Напротив дороги, ведущей к дому Элизабет, я остановилась на обочине. Мимо проехал школьный автобус, за ним – коричневый фургон, битком набитый людьми, с опущенными окнами, в которых громыхала музыка. Когда ее стало не слышно, я вышла на тихую дорогу и огляделась.
Виноградник был таким, каким я его помнила. Длинная тропинка перед домом и дом в центре, а виноград растет рядами параллельно шоссе. Я прислонилась к машине, выискивая следы причиненного мною ущерба, и постепенно увидела. В юго-восточной части стволы виноградных лоз были вполовину тоньше тех, что по другую сторону тропы. Листья молодого винограда были на один оттенок ярче старого, и ягод на лозе было заметно больше. Я подумала, дорос ли этот виноград до стандартов Элизабет.
Я зашагала к дому. Он не изменился, но сараев, что стояли рядом, больше не было – видимо, сгорели дотла. Трейлер Карлоса тоже исчез, хотя вряд ли расплавился – скорее всего, Элизабет просто избавилась от него, когда Карлос нашел другую работу или переехал. Без ветхих сараев дом был больше похож на мини-отель, чем на работающую винодельню. Белая краска была новой, безупречной, а на крыльце стояли два кресла из красного дерева. За кружевной занавеской в окне горел свет.
Помедлив на крыльце, я услышала звук, словно камень бросили в воду, а за ним последовал восторженный крик. Элизабет была в саду. Прилипнув к белой стене, я прокралась вокруг дома. Всего в паре шагов от того места, где я стояла, на корточках в грязи сидела Элизабет; она была босиком. Трещины в ее пятках были грязными, но когда она наклонилась, я увидела, что остальные стопы чистые и розовые.
– Еще горячего шоколада, пожалуйста, – сказала Элизабет. В руке у нее была кукольная розовая чашка.
Я отошла от стены, чтобы лучше рассмотреть сад. На тропинке у клумбы с желтыми розами стоял жестяной таз, наполненный грязной водой. Рядом стояла маленькая девочка с круглыми глазами и длинной деревянной ложкой помешивала его содержимое, сосредоточенно высунув язык. Зачерпнув воду розовым чайником, она подняла его и наполнила чашку Элизабет, расплескав по дороге половину. Вода перелилась через край и потекла по запястью Элизабет и ее руке. Девочка смотрела на Элизабет; та притворялась, что пьет.

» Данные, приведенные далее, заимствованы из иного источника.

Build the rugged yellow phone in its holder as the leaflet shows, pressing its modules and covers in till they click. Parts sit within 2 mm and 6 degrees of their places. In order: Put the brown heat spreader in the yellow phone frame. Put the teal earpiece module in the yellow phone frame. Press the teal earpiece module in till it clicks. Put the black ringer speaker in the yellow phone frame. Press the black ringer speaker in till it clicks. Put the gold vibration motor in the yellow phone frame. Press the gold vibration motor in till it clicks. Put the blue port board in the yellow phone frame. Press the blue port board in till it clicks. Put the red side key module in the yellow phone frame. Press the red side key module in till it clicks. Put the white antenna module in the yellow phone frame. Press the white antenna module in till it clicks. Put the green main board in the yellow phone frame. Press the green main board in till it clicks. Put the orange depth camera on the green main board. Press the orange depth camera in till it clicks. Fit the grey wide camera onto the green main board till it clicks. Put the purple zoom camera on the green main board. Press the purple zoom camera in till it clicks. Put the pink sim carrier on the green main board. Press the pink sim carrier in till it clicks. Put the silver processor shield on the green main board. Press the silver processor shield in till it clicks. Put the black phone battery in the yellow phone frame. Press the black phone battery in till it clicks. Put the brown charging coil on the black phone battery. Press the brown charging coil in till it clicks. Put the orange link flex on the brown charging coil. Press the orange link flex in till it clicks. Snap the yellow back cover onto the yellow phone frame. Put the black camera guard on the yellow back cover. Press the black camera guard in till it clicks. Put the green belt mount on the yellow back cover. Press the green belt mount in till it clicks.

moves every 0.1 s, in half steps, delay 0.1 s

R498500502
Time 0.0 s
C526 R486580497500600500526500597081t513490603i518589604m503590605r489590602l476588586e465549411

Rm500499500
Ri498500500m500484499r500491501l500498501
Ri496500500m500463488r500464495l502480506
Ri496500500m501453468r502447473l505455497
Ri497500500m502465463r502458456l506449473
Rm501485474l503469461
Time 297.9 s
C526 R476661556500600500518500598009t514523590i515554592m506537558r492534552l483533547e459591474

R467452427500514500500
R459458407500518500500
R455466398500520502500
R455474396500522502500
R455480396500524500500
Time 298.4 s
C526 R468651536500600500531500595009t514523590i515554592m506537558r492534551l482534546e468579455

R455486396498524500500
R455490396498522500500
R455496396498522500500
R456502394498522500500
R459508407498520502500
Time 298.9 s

– Вкуснее, чем в прошлый раз! – сказала она.
Малышка склонила голову набок и положила руки на голый живот; на лице появилась застенчивая улыбка. У нее отросли волосы: теперь над ушами и на затылке вились темные кудри. Кожа стала цвета кофе с молоком – видимо, от постоянного пребывания в саду, – а на месте скользких десен, по которым я когда-то проводила пальцем, выросли ровные зубы. Я бы и вовсе ее не узнала, если бы не глаза – круглые, внимательные, серо-голубые, те самые, в которых читался вопрос в то утро, когда я оставила ее в выложенной мхом колыбели.